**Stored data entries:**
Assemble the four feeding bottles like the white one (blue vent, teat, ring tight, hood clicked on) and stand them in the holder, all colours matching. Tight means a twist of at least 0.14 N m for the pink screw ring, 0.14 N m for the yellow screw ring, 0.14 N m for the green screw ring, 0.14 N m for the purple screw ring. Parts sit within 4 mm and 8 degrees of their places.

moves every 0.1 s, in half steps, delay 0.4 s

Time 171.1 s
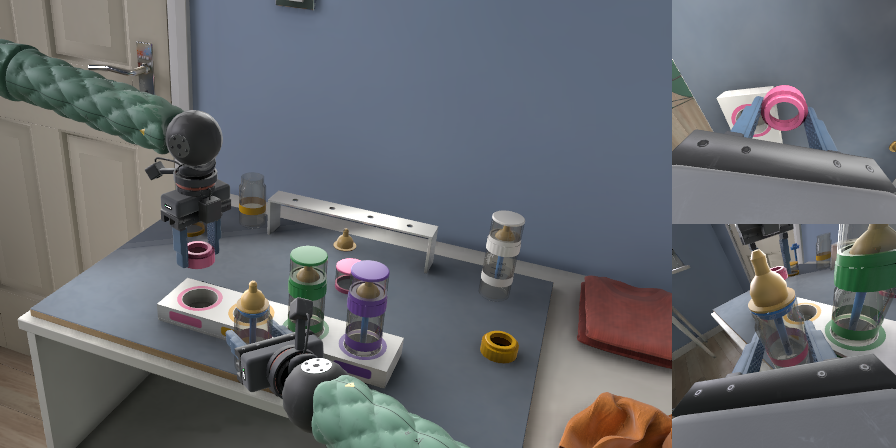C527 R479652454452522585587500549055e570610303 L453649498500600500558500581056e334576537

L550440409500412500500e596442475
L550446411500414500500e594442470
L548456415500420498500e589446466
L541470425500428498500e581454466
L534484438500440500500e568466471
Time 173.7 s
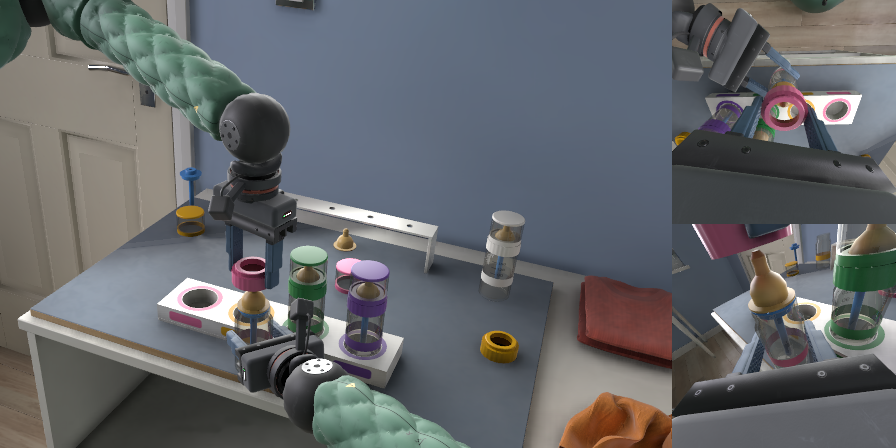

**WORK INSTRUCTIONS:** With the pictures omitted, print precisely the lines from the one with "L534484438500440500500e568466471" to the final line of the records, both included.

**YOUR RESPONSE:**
L534484438500440500500e568466471
Time 173.7 s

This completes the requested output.